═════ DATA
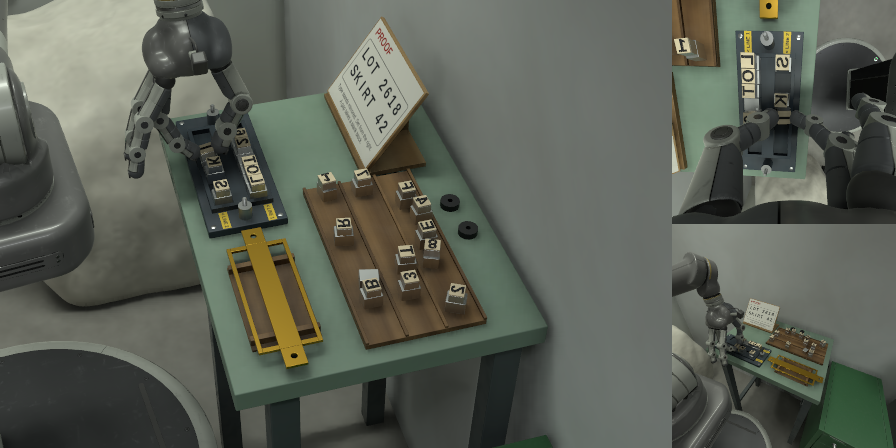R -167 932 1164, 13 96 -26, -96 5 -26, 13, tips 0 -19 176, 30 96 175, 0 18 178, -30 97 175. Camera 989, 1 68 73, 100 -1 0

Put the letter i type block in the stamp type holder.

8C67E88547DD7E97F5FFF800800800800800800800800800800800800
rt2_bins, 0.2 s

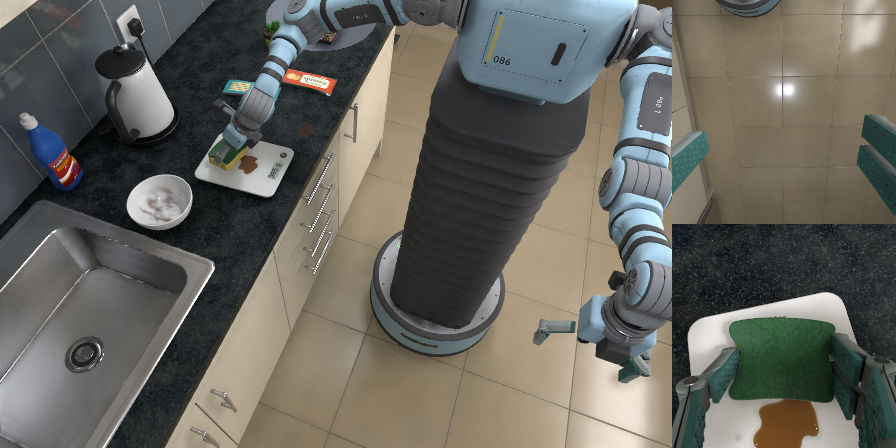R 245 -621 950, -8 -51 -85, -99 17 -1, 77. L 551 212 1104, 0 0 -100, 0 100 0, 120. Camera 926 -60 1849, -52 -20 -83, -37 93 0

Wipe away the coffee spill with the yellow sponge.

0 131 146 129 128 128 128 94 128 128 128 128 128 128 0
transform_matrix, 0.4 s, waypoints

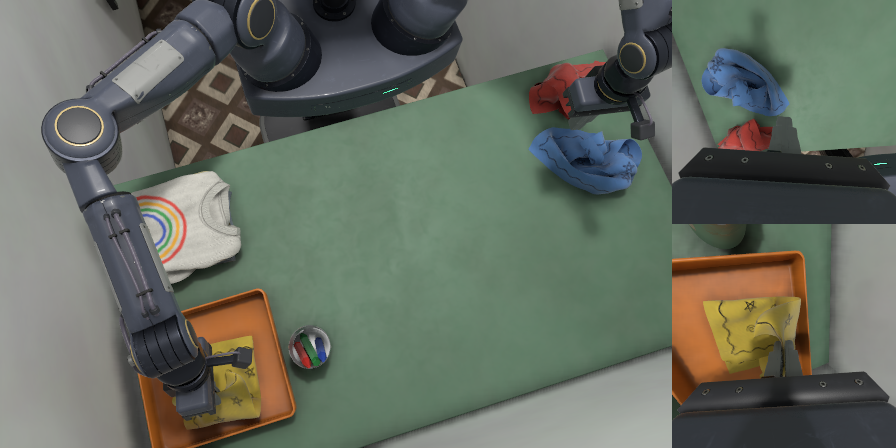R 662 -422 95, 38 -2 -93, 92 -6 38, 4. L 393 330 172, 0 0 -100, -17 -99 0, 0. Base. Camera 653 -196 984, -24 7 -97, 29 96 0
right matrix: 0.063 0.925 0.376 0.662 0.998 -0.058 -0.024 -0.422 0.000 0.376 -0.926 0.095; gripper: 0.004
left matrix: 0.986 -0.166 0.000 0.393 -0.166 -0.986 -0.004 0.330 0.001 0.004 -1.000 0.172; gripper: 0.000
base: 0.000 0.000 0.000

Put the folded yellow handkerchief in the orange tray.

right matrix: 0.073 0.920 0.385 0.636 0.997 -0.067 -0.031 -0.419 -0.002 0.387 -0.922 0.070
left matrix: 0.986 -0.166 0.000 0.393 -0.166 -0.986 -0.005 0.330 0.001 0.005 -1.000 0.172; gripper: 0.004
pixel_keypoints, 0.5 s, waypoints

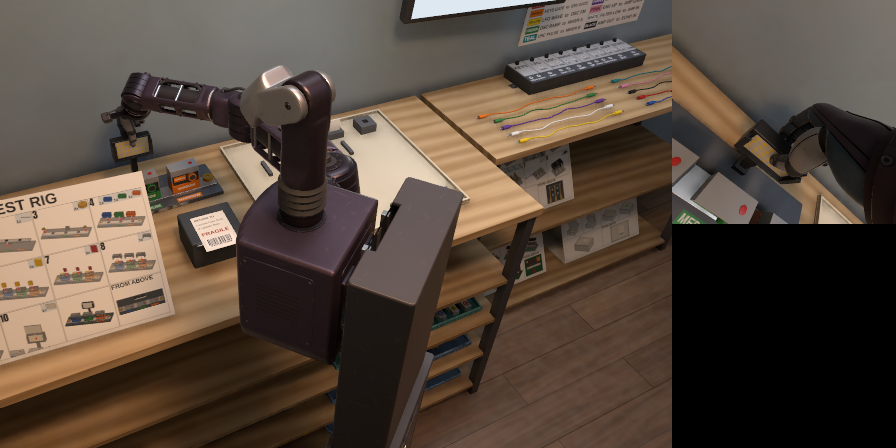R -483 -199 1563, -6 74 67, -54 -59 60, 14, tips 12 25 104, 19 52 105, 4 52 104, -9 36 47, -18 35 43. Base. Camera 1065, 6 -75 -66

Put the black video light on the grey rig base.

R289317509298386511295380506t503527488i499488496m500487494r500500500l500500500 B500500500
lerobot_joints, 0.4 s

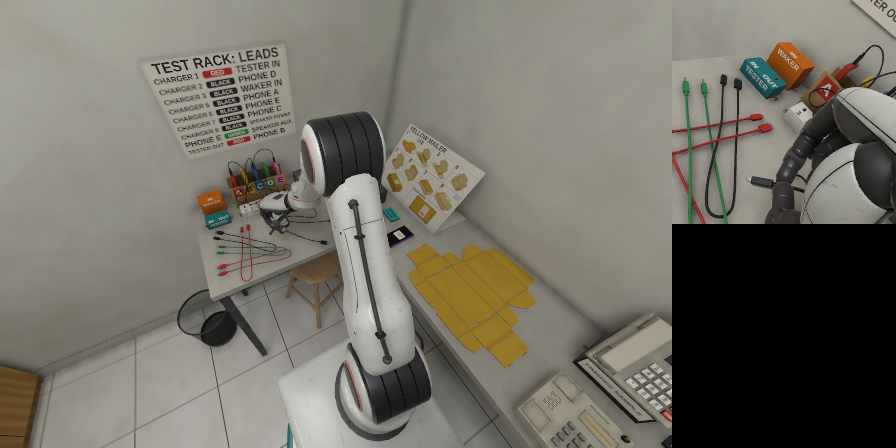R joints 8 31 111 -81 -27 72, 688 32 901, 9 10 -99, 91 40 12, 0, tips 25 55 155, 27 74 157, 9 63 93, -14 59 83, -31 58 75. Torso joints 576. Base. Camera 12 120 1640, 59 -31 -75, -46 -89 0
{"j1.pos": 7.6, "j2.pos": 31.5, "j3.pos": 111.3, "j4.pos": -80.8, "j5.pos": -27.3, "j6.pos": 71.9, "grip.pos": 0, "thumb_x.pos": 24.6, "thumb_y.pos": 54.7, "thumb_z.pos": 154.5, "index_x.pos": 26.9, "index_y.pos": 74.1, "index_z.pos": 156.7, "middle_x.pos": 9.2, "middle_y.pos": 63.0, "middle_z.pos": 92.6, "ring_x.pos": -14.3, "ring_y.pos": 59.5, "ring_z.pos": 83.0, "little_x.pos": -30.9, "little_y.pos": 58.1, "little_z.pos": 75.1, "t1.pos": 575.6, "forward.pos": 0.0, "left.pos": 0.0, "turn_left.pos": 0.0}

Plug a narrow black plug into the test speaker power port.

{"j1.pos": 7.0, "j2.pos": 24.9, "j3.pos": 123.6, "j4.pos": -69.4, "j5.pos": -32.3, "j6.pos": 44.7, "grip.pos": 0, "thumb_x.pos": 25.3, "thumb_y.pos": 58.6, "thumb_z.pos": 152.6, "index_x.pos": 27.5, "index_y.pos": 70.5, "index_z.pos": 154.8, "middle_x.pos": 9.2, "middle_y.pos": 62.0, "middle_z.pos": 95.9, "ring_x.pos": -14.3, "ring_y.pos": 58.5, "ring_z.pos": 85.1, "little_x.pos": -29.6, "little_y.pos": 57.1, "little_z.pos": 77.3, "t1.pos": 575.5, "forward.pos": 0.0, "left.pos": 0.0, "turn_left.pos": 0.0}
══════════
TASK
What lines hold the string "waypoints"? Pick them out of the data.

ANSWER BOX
transform_matrix, 0.4 s, waypoints
pixel_keypoints, 0.5 s, waypoints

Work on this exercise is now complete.